Radio News, in contrast, was always styled as a technology magazine. That coupled with the fact that this particular article came out in 1931, four years after The Jazz Singer was in theaters, shows that the article was not especially interested in the aesthetics of a single film; rather, it sought to look at the use and improvement of the Vitaphone as whole, from a slight historical perspective. The article examines the increasing use of synchronized dialogue in film and argues against anyone who believes that film with Vitaphone is a passing fad. If anything, the author writes, it is the traditional theater that faces going out of business as the movie industry continues to grow and develop. This is a somewhat remarkable claim, albeit one that was in circulation in popular opinion at the time. Another impressive statement is that, in the future, films can be expected to be in color, like the natural world, and eventually to have “depth,” or three dimensions, as well. Both of these developments, of course, later came to pass. It is interesting that author Feldstead anticipated them by nearly a decade in the case of color, and by a few decades in the case of three-dimensional cinema.

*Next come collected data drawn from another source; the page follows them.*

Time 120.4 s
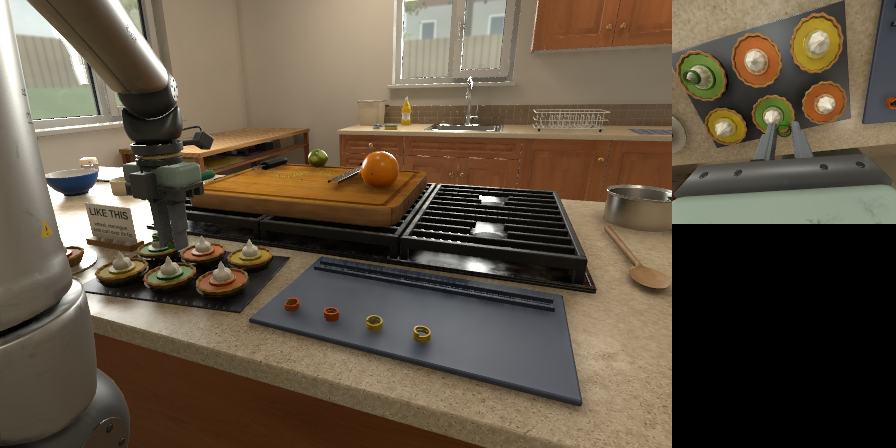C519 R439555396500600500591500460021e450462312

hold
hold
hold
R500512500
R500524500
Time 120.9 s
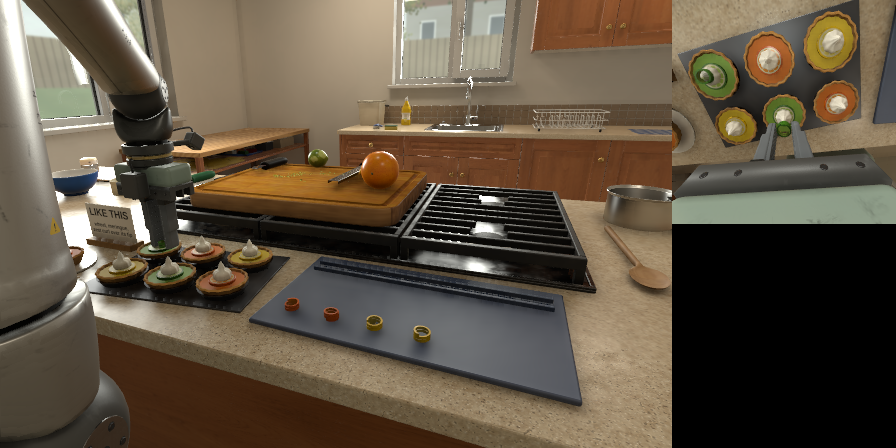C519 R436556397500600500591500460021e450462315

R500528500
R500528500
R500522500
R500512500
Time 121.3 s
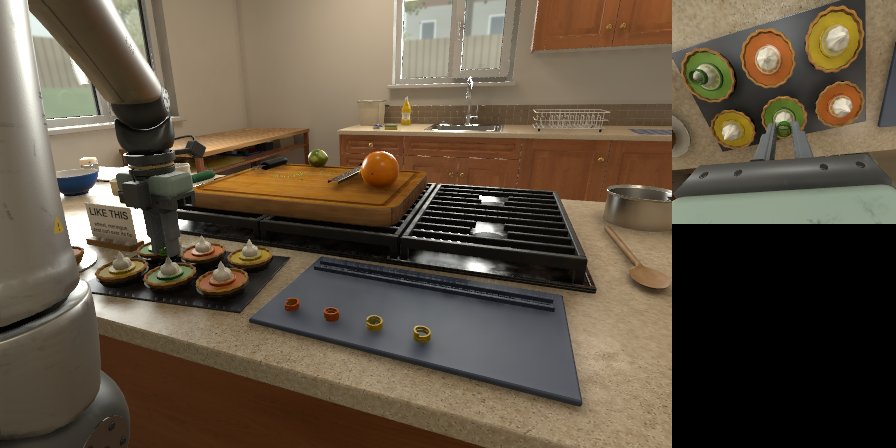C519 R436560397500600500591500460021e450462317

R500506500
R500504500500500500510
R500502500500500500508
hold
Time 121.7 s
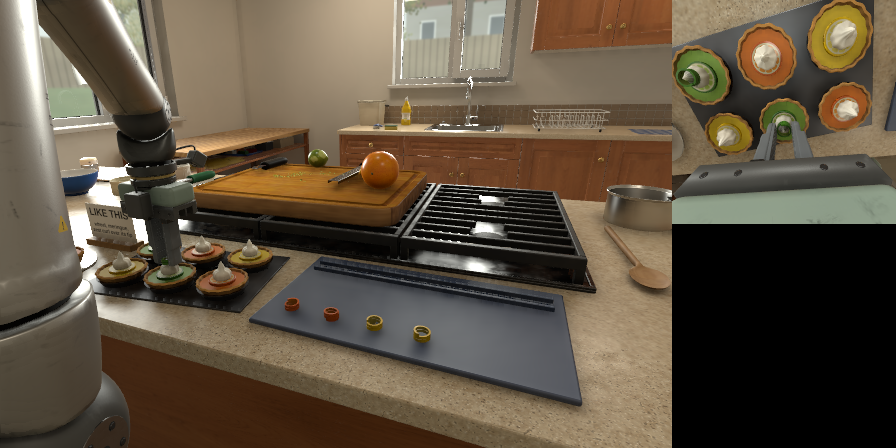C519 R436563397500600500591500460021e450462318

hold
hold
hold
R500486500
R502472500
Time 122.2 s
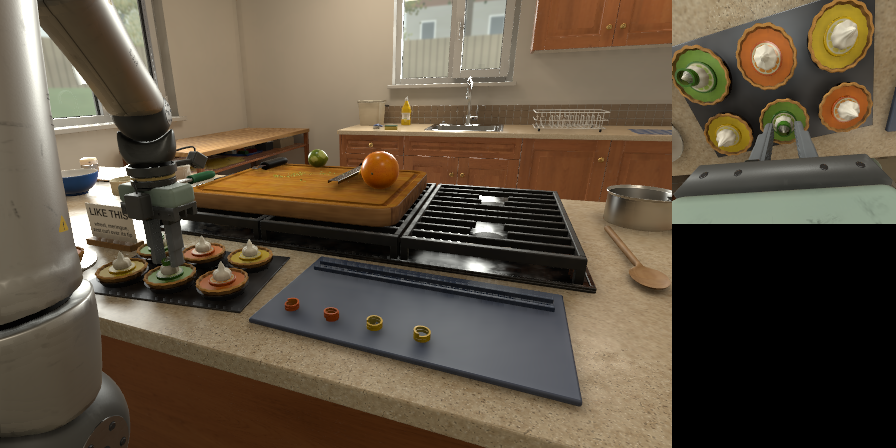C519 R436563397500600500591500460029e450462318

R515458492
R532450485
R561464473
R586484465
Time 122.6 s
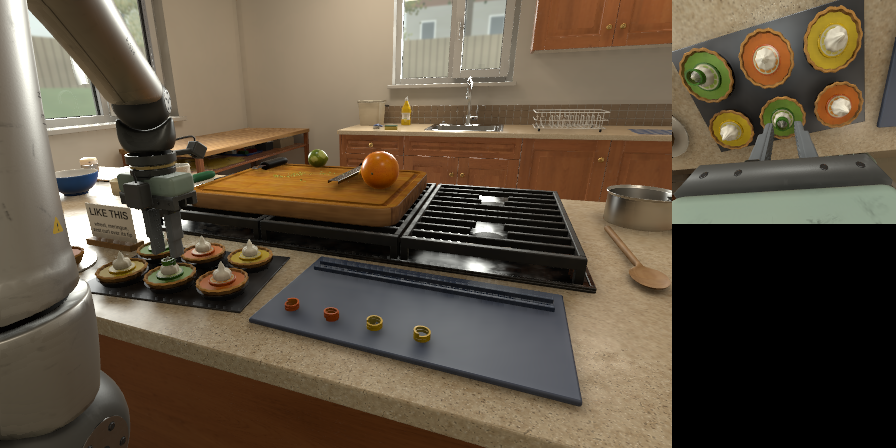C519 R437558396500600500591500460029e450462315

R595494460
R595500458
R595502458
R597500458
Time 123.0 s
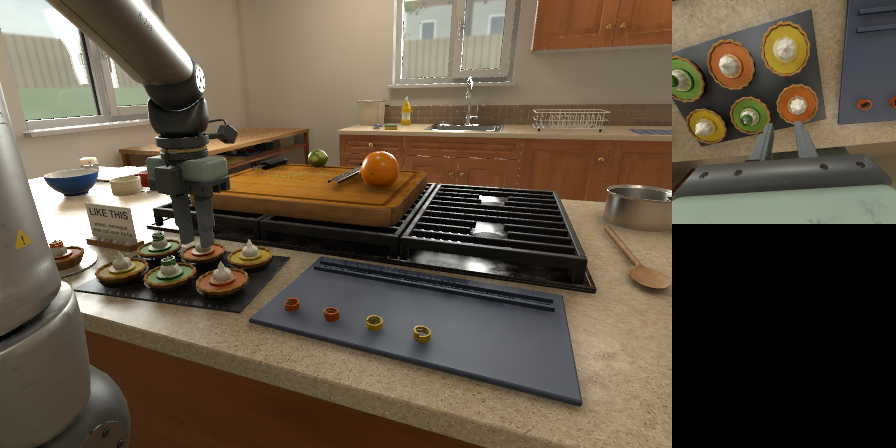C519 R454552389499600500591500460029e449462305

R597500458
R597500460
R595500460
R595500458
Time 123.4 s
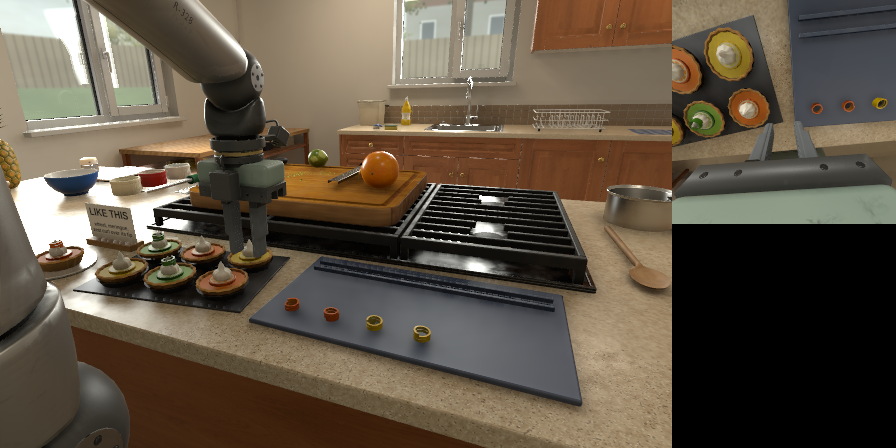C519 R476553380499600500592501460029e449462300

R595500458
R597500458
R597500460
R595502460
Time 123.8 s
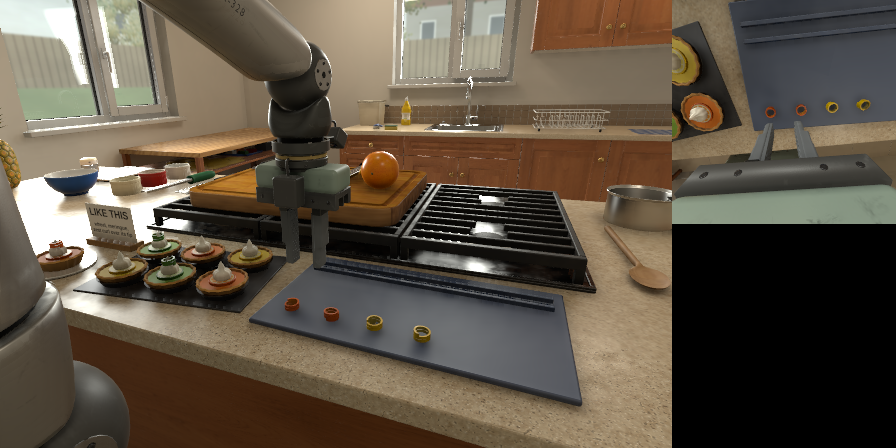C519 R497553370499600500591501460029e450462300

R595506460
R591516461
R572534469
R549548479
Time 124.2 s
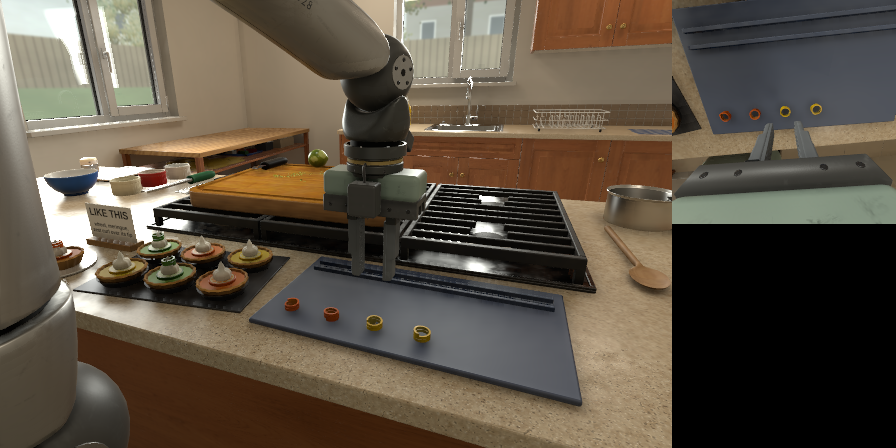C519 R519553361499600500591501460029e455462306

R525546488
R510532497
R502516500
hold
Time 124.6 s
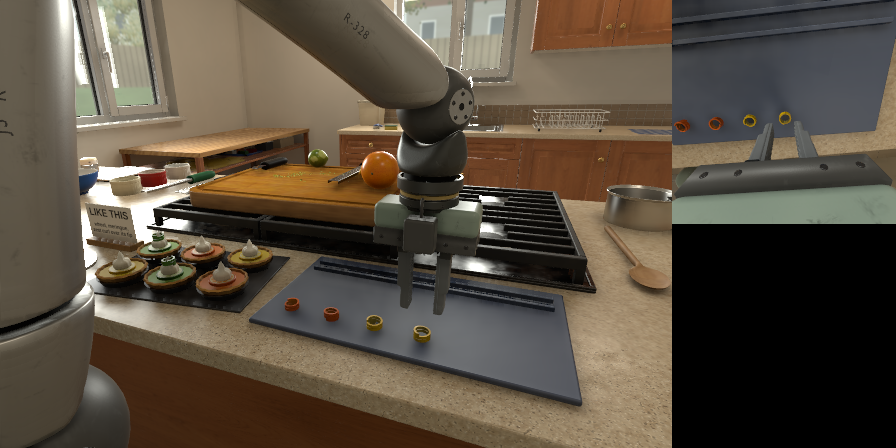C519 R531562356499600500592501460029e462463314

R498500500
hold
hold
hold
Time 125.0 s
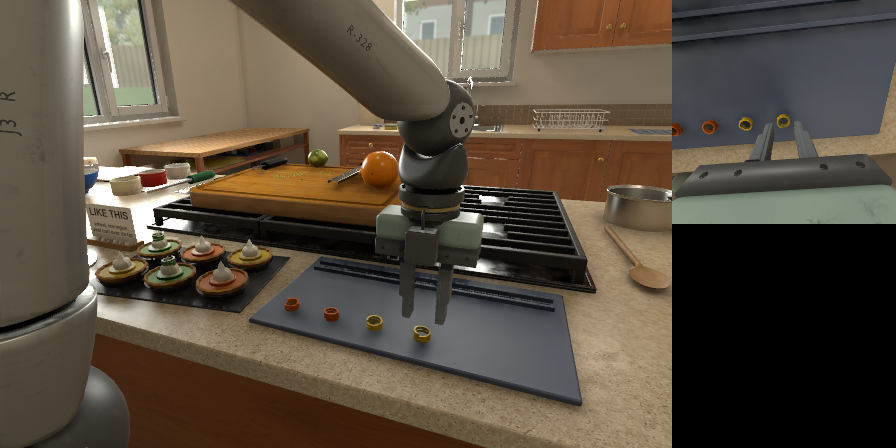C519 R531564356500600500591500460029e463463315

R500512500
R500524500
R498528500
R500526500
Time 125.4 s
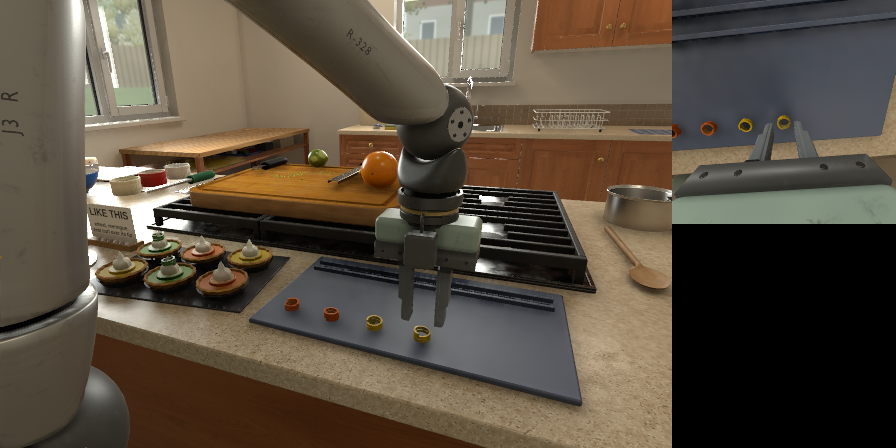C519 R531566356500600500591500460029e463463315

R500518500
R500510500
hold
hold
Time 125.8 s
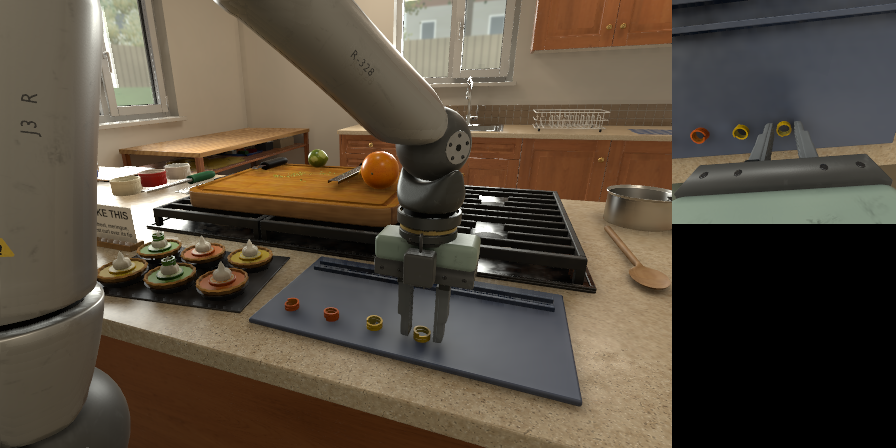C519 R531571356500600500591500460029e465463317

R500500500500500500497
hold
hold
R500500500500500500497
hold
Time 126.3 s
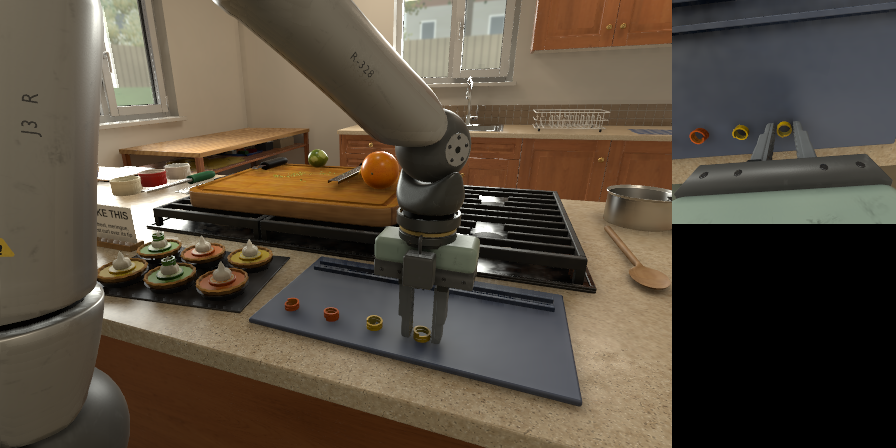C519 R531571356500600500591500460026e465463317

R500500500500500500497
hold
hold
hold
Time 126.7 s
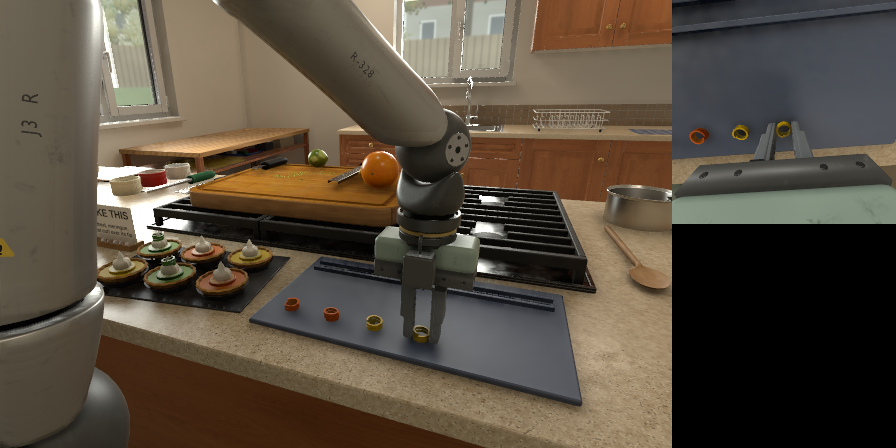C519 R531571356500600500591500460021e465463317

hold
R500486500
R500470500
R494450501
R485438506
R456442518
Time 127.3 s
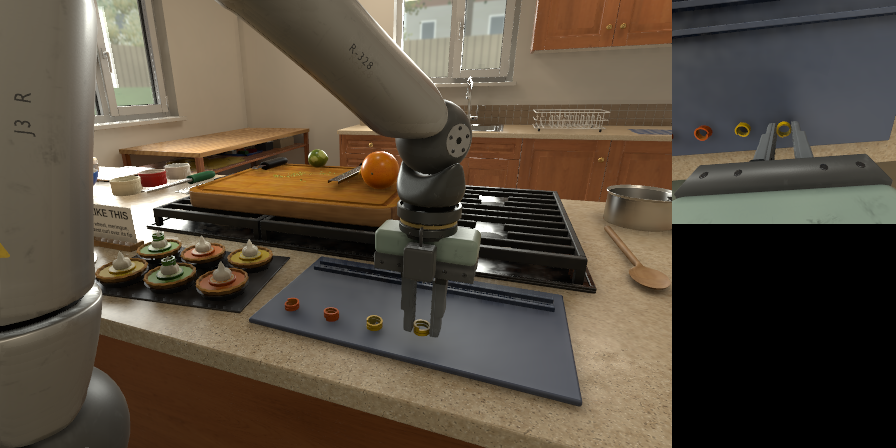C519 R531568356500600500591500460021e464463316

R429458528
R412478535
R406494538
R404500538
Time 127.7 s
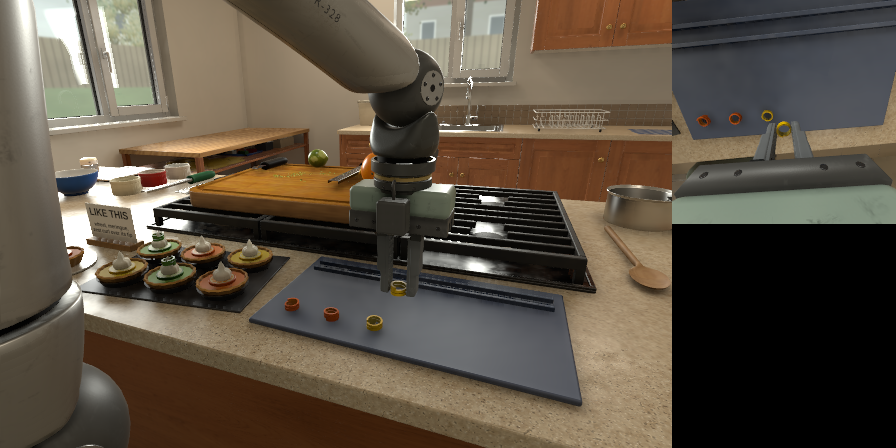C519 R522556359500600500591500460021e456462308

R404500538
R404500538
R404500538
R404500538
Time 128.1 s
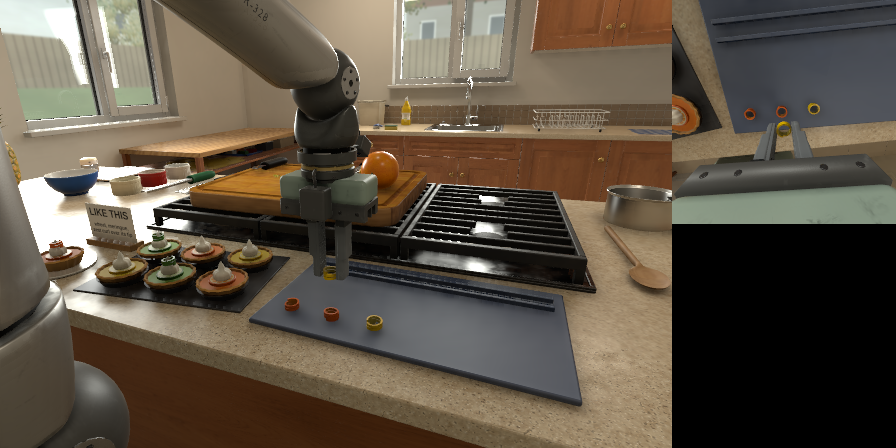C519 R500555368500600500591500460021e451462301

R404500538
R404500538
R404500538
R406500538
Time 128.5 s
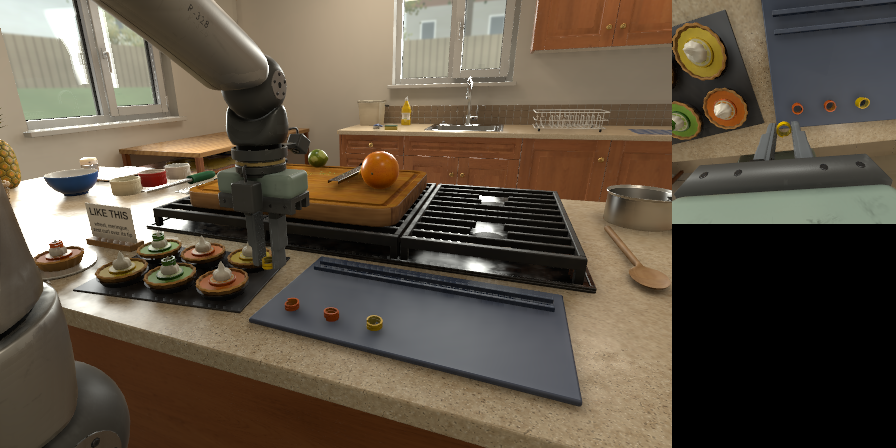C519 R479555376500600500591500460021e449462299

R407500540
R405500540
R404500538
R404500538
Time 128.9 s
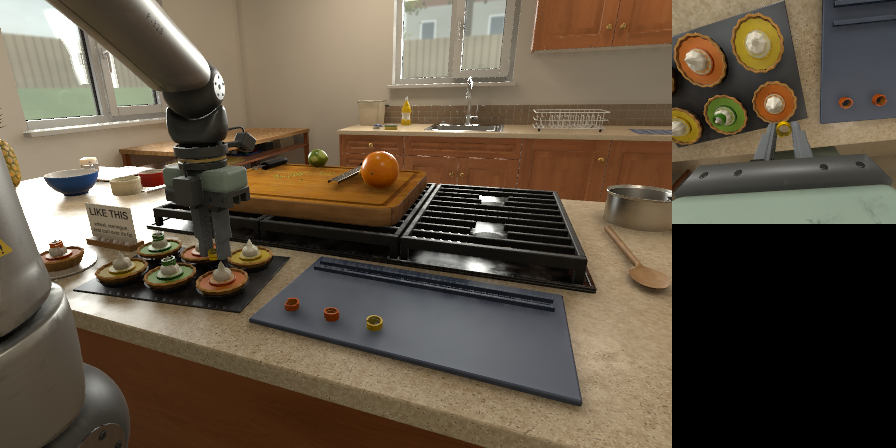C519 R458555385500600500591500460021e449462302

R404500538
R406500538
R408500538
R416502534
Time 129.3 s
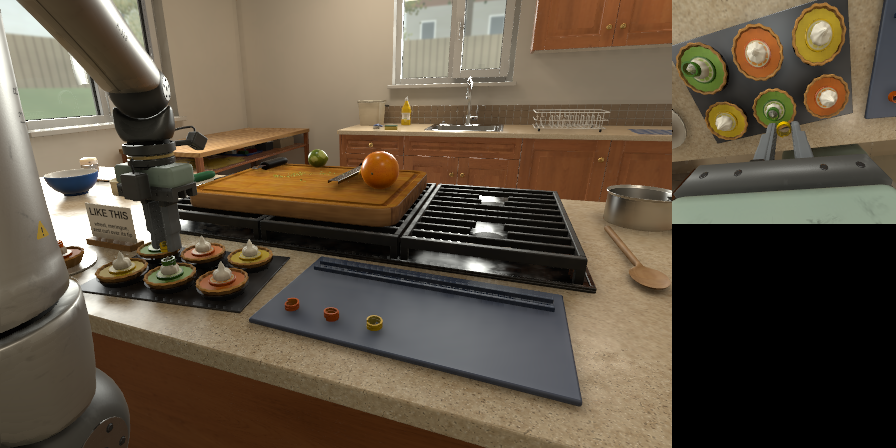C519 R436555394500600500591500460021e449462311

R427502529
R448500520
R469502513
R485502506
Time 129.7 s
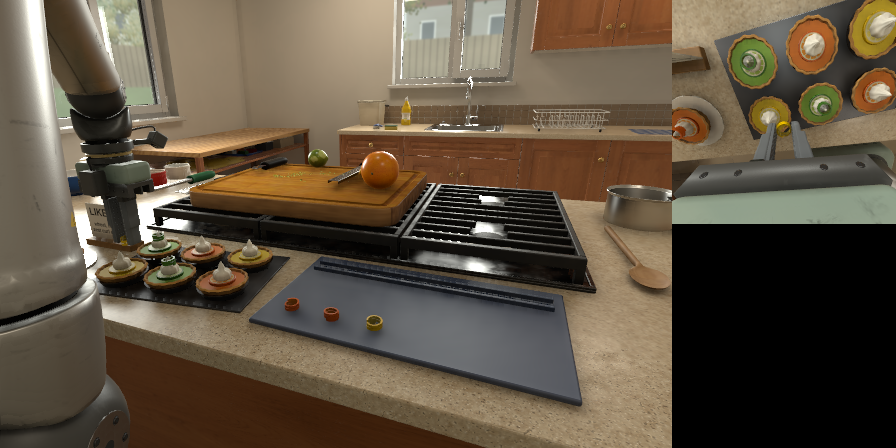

Bibliography and Additional Reading

Barrios, Richard. A Song in the Dark: The Birth of the Musical Film. New York: Oxford UP, 2009. Print.

Crafton, Donald. The Talkies: American Cinema’s Transition to Sound, 1926–1931. Berkeley: U of California P, 1999. Print.

Eyman, Scott. The Speed of Sound: Hollywood and the Talkie Revolution, 1926–30. New York: Simon & Schuster, 1999. Print.

Geduld, Harry M. The Birth of the Talkies: From Edison to Jolson. Bloomington, IN: Indiana UP, 1975. Print.